今回の旅で乗っているのはこんなバイク。インド製220ccだ。パワフルなので、ザンスカールの荒れ道も問題なく走ることができた。レンタル代は1日700ルピー(1100円)。レーの町で簡単に借りることができる。
ザンスカールにはデンジャラスな道も多い。ひとつ間違えば谷底に真っ逆さま、という峠道をバイクで走るのはかなりの緊張を強いられる。でも轍が2本ついているのを見ると、ここを四輪車で走る人もいるのだろう。信じられないけど。 pic.twitter.com/iUTAhnXY2q
— 三井昌志 (@MitsuiMasashi) September 17, 2019
ラダックは9月が最高なんじゃないかと思う。旅行のハイシーズンが終わり、観光客は減っているが、気候は本当にすばらしい。レーの最高気温は17度、最低気温は5度だが、昼の日差しは強烈なので、体感温度はもっとずっと温かい。この2週間で曇ったのは1日だけ。あとは雲さえほとんど見ない晴天だった。

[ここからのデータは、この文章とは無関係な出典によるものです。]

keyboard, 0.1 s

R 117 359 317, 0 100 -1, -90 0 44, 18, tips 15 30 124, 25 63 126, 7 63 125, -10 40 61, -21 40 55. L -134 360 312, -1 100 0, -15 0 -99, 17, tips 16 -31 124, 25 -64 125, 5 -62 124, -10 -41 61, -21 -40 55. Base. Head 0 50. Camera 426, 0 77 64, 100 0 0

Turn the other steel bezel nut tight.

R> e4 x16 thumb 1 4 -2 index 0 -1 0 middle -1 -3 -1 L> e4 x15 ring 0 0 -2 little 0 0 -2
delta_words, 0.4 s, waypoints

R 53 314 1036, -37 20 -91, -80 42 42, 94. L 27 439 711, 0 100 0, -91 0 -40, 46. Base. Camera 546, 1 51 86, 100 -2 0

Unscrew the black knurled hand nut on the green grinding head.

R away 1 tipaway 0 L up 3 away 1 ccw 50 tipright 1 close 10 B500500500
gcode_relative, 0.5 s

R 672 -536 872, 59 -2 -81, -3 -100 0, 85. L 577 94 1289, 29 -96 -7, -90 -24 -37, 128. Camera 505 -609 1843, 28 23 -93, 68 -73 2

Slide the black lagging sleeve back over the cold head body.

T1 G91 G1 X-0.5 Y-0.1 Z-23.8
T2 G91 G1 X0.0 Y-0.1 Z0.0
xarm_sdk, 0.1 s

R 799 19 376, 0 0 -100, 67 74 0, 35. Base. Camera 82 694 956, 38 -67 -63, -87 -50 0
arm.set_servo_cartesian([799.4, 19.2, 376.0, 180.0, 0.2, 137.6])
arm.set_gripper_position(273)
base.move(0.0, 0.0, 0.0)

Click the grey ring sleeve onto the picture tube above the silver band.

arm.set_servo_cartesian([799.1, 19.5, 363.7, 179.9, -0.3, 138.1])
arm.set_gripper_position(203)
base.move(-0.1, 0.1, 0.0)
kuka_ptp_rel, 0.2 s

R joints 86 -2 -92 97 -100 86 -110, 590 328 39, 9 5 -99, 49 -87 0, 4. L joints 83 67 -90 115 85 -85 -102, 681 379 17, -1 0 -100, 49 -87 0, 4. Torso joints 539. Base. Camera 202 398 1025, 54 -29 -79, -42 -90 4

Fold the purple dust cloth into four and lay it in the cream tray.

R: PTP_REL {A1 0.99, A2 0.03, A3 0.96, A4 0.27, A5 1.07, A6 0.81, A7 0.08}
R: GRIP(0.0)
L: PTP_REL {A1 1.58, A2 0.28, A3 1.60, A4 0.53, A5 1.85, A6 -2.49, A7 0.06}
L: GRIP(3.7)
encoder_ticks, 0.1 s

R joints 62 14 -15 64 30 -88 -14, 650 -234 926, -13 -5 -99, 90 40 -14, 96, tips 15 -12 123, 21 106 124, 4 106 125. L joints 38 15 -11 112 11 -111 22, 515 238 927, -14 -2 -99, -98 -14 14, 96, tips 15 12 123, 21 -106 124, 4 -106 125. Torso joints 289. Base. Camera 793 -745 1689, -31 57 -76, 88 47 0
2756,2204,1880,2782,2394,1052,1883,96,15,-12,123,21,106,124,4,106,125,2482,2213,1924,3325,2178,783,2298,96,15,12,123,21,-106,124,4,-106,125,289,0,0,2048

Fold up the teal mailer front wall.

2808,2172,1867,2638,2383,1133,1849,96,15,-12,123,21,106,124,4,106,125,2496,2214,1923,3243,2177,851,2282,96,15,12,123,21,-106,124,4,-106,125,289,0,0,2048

ってなことを書いたそばから、空が曇ってきた。日差しが遮られると、途端に秋の寒さに見舞われるのが9月のラダックの特徴だ。それにしてもこの2週間で二度目の曇り空が、お休みと決めた日に重なるなんてラッキーだ。
さぁ明日からはレーから南に下ってスピティに向かう。初めての土地でどんな出会いが待っているか、楽しみだ。